Шесть месяцев я провел на земле! Как же передать чувство, с которым я, наконец, оставил ее? Ничего не изменилось, напротив — еще горше стало у меня на душе, когда я подумал, что впервые в жизни лечу пассажиром. Но за годы работы я привык лучше чувствовать себя в воздухе, чем на земле. С наслаждением смотрел я в окно, точно проверяя, не случилось ли чего—нибудь плохого со всем этим просторным хозяйством весенних черных полей, светлых вьющихся рек, темно—зеленого бархата леса. С наслаждением прошел в кабину, всем телом почувствовав ее привычную рассчитанную тесноту. С наслаждением ждал, как пилот станет обходить грозу, — над Череповцом мы встретили ее, великолепную, с тучами, похожими на дворцы, стены которых разламывались от молний. Невольно вспомнились мне впечатления первых полетов, когда небо еще не стало для меня просто трассой.

…На случайной машине, приехавшей в Бернгардовку за матрицами «Правды», я добрался до Литейного проспекта. Оттуда нужно было идти пешком или ждать трамвая; единственный трамвай ходил на Петроградскую — тройка. Но ленинградцы, расположившиеся на остановке, как дома, сказали, что ждать придется, возможно, около часа. Майор, которому тоже нужно было на Петроградскую, удерживал меня, тем более что у меня был тяжелый заплечный мешок — я привез для Кати продукты. Но разве мог я ждать, если должен был уже двадцать раз переводить дыхание при одной мысли, что мы с Катей, наконец, в одном городе, что, может быть, она в эту минуту… не знаю что — ждет меня, больна, умирает.

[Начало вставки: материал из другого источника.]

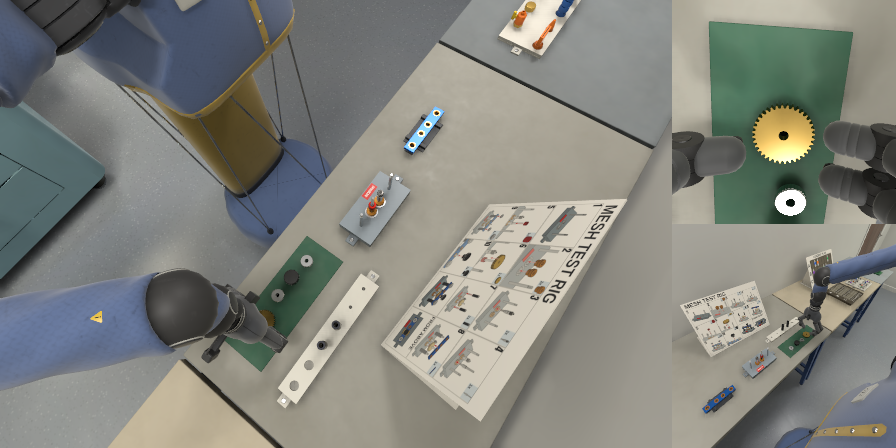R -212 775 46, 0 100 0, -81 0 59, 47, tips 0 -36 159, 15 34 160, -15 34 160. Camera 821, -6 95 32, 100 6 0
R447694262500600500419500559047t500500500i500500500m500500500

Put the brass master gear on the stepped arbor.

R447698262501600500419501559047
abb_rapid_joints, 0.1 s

Не помня себя, пролетел я по аллее вдоль Летнего сада. Все я видел, все понимал: и огороды на Марсовом поле, среди которых стояли замаскированные зенитные батареи; и то, что никогда еще не бывало такой необыкновенной пышной зелени в Ленинграде; и то, что город был так прекрасно убран, — перед отъездом я читал в газетах о том, как триста тысяч ленинградцев весной 1942 года вышли на улицы и убрали свой город. Но все, что я видел, оборачивалось ко мне одной стороной: где Катя, найду ли я Катю? Мне казалось, что нет, не найду — если почти во всех домах были выбиты стекла и дома стояли молчаливые, как бы с печально опущенными глазами. Не найду — раз на каждой стене были впадины и разрушения от артиллерийских снарядов. Найду — раз даже у памятника Суворову на площади были засеяны морковка и свекла и молодые ростки стояли так твердо, как будто для них нельзя было и придумать лучших природных условий. Я вышел к Неве, невольно нашел глазами адмиралтейский шпиль, — и не знаю, как передать, но это было Катино — то, что он потускнел, как на старой гравюре. Мы не простились, когда началась война, но другое прощание, перед Испанией, так живо вспомнилось мне, что я почти физически увидел ее в темной передней у Беренштейнов, среди старых шуб и пальто. Что нужно сделать, чтобы все стало так, как тогда? Чтобы я снова обнял ее? Чтобы она спросила:

«Саня, это ты? Может быть, это не ты?»

Издалека увидел я дом, в котором жили Беренштейны. Дом стоял на месте и, как ни странно, показался мне еще красивее, чем прежде! Окна были целы, фасад нарядно отсвечивал, точно свежая краска еще блестела на солнце. Но чем ближе я подходил, тем все больше беспокоила меня эта загадочная нарядная неподвижность. Еще десять, пятнадцать, двадцать шагов — и кто—то сильно взял меня за сердце, потом отпустил, и оно забилось, забилось… Дома не было. Фасад был нарисован на больших фанерных листах.